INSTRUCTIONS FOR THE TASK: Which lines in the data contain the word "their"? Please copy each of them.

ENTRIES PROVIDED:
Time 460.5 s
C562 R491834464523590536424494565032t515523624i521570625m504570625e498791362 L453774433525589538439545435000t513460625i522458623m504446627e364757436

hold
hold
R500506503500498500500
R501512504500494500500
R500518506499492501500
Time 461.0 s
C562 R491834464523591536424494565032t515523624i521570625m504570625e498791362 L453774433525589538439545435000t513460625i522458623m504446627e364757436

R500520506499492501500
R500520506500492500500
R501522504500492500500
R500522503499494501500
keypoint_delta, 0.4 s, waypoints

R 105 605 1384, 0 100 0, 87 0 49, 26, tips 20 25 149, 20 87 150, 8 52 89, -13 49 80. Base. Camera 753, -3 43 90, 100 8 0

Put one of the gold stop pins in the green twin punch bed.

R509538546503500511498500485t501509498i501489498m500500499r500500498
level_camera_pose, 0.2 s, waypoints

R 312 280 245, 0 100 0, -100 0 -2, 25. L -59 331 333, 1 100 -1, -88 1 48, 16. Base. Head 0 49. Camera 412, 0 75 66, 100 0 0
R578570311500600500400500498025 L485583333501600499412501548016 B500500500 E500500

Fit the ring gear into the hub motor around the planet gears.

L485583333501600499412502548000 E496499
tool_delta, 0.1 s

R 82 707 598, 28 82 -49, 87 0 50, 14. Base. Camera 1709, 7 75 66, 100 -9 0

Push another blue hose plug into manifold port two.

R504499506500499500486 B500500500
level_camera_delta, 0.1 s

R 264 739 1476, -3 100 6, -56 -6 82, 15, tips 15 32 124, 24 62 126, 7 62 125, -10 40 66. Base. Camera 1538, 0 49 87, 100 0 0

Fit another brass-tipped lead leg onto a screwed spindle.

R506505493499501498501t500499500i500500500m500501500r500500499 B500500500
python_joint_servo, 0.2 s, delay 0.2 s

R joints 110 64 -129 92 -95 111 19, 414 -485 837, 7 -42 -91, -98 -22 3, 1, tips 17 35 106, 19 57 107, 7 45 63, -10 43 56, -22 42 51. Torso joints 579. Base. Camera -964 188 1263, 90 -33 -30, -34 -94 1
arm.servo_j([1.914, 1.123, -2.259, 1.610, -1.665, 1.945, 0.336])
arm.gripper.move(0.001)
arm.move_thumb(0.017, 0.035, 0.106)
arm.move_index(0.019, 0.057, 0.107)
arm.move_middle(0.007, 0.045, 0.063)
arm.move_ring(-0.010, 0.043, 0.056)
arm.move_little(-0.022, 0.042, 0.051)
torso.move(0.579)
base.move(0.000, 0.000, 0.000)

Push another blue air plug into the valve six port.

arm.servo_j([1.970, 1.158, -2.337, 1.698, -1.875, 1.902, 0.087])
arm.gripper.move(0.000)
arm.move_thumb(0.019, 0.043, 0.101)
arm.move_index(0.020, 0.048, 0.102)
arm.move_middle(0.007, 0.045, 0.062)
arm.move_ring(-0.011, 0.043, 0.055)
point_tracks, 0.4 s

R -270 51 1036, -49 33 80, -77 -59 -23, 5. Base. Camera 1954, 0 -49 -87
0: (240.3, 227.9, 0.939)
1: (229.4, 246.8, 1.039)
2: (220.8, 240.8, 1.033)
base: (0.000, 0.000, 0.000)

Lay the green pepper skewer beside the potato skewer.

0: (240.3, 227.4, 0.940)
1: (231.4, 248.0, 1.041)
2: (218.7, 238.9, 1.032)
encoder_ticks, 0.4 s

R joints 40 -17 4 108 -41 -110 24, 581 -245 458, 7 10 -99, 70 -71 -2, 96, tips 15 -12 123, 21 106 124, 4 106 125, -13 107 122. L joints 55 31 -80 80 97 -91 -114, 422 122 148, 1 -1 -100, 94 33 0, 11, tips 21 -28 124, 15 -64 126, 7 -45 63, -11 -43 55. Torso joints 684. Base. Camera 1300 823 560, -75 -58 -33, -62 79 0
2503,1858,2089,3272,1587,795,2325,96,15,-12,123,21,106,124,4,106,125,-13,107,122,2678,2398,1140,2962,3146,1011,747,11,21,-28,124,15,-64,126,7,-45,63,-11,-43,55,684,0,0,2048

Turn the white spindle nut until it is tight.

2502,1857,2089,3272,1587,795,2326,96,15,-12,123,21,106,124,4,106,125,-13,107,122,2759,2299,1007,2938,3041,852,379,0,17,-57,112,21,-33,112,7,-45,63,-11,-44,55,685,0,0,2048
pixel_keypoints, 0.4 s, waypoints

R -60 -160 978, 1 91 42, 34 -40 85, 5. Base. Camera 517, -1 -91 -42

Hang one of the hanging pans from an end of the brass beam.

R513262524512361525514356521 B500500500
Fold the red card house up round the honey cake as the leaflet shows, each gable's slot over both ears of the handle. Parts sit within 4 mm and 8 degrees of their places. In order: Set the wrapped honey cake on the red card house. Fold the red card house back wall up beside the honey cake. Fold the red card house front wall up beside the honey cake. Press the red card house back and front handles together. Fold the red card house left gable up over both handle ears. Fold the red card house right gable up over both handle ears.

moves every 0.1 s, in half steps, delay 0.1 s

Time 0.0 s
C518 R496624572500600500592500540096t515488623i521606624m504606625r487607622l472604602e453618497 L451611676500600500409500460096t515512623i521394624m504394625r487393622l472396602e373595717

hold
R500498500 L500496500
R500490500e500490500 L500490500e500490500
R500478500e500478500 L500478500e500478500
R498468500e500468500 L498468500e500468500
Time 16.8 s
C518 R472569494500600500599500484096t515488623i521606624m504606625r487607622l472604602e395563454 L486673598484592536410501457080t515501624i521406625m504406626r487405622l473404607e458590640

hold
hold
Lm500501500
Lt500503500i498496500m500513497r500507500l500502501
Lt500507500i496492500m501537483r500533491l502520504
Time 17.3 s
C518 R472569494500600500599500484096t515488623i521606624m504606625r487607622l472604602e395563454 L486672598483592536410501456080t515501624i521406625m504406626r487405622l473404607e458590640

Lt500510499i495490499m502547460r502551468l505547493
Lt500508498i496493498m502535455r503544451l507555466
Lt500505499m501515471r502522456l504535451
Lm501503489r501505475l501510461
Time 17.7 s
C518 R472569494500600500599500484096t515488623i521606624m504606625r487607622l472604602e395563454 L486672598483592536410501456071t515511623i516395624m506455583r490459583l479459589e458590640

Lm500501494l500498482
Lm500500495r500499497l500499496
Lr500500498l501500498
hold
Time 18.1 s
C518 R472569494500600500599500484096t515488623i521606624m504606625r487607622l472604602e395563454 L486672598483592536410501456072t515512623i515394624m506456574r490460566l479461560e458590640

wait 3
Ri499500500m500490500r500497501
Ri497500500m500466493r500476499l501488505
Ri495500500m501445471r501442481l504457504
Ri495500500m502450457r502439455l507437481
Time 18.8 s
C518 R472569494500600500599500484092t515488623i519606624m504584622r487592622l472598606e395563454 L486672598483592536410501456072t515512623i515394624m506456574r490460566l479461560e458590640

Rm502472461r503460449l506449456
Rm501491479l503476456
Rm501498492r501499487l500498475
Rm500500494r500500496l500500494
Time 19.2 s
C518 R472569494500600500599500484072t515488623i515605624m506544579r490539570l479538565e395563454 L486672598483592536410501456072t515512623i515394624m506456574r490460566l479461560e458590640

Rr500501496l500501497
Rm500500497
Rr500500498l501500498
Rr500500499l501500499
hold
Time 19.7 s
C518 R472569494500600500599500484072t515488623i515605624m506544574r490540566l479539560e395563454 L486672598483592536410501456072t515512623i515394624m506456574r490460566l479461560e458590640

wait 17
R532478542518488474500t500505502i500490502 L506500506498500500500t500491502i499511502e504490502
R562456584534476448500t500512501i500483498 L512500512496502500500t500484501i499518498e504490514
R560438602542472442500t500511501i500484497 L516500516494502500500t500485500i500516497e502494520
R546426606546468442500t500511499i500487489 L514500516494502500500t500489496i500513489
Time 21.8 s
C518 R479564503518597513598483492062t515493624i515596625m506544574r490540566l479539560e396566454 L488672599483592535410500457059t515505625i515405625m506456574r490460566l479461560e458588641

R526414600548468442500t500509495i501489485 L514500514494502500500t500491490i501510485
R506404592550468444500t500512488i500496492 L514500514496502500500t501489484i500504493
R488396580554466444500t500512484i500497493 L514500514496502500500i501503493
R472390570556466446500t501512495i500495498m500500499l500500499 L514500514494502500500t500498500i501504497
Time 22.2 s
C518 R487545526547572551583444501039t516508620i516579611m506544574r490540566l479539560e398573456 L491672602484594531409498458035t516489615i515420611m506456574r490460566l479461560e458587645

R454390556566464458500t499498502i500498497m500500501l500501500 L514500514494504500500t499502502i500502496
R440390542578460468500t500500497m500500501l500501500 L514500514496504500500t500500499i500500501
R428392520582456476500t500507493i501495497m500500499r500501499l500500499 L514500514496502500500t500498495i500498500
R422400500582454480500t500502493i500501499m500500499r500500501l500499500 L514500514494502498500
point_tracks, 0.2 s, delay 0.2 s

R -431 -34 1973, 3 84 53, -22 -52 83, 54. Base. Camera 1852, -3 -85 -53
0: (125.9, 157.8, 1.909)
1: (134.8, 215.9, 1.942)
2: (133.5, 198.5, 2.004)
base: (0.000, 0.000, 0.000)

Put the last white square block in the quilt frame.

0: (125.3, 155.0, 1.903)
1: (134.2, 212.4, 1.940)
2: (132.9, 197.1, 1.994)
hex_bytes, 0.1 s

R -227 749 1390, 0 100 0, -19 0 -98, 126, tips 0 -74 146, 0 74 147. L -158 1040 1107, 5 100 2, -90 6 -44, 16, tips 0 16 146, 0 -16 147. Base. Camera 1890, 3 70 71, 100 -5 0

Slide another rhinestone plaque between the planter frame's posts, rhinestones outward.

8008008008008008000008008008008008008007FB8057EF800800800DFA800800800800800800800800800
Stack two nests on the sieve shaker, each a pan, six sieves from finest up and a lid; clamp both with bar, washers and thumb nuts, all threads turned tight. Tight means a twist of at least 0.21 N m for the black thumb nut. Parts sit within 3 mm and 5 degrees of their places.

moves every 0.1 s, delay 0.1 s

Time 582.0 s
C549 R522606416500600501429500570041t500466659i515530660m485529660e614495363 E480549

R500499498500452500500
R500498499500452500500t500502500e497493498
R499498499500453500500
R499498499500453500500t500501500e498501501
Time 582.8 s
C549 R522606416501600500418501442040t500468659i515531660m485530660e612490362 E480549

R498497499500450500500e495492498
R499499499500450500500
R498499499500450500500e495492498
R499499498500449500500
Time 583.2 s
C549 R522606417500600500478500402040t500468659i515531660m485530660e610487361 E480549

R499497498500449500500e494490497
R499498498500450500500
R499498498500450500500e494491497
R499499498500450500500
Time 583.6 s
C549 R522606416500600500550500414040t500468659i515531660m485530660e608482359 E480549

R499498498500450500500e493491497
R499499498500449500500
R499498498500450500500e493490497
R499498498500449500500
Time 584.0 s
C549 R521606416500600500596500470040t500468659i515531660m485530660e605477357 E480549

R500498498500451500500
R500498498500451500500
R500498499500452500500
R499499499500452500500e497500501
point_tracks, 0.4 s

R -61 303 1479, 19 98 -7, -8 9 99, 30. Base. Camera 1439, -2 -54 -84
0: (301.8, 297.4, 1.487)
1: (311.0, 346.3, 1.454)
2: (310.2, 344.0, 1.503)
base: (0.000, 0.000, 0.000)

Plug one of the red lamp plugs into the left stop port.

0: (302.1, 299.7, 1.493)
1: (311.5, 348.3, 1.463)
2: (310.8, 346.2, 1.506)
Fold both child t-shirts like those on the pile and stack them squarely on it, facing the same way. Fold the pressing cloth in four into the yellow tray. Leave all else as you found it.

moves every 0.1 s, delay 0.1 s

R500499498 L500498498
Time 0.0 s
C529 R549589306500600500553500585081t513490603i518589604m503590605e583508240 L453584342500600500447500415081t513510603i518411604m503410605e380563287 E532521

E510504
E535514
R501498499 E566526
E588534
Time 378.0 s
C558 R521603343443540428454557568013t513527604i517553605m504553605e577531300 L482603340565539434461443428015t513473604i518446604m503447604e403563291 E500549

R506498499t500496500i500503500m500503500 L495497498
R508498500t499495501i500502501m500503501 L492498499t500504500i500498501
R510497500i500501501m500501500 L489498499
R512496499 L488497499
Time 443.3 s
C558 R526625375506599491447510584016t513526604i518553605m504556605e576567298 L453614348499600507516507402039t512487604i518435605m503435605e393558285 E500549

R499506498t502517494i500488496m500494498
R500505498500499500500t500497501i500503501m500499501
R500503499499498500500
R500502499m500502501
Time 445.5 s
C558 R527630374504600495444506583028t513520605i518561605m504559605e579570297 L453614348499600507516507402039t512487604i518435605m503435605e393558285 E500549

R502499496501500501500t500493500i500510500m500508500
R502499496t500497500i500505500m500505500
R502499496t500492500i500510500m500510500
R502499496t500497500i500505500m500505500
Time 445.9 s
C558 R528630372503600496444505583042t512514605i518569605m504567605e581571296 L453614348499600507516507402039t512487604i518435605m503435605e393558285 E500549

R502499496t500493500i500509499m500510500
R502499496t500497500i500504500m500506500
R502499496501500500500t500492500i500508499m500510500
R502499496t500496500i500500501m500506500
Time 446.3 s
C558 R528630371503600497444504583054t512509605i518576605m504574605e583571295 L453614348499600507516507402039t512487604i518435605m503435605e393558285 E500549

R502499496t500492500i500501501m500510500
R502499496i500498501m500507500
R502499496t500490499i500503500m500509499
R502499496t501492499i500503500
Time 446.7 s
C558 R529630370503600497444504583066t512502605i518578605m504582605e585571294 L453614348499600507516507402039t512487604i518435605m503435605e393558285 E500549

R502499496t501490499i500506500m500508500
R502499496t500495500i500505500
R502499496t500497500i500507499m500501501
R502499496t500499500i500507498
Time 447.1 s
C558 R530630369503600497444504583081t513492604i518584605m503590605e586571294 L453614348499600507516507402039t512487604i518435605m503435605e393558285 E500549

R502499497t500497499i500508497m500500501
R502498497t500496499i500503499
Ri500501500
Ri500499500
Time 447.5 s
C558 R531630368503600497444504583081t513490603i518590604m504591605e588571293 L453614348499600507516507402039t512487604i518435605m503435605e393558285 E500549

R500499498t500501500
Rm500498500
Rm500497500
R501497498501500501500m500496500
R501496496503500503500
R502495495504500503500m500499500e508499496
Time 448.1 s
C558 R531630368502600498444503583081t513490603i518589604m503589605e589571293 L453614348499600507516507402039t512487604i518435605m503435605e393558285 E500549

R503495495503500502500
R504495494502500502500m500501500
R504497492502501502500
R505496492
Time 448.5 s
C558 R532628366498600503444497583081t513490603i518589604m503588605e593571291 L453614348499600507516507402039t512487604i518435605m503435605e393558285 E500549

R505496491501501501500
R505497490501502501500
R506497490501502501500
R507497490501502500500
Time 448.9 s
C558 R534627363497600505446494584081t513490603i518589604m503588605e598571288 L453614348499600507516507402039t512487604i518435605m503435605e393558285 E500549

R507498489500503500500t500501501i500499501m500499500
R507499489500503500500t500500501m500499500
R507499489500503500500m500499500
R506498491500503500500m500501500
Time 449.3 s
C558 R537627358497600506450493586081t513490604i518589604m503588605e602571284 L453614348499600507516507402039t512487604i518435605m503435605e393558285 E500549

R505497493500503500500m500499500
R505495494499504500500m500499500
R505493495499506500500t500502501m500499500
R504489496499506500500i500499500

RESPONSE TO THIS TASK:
Fold the red card house up round the honey cake as the leaflet shows, each gable's slot over both ears of the handle. Parts sit within 4 mm and 8 degrees of their places. In order: Set the wrapped honey cake on the red card house. Fold the red card house back wall up beside the honey cake. Fold the red card house front wall up beside the honey cake. Press the red card house back and front handles together. Fold the red card house left gable up over both handle ears. Fold the red card house right gable up over both handle ears.
Stack two nests on the sieve shaker, each a pan, six sieves from finest up and a lid; clamp both with bar, washers and thumb nuts, all threads turned tight. Tight means a twist of at least 0.21 N m for the black thumb nut. Parts sit within 3 mm and 5 degrees of their places.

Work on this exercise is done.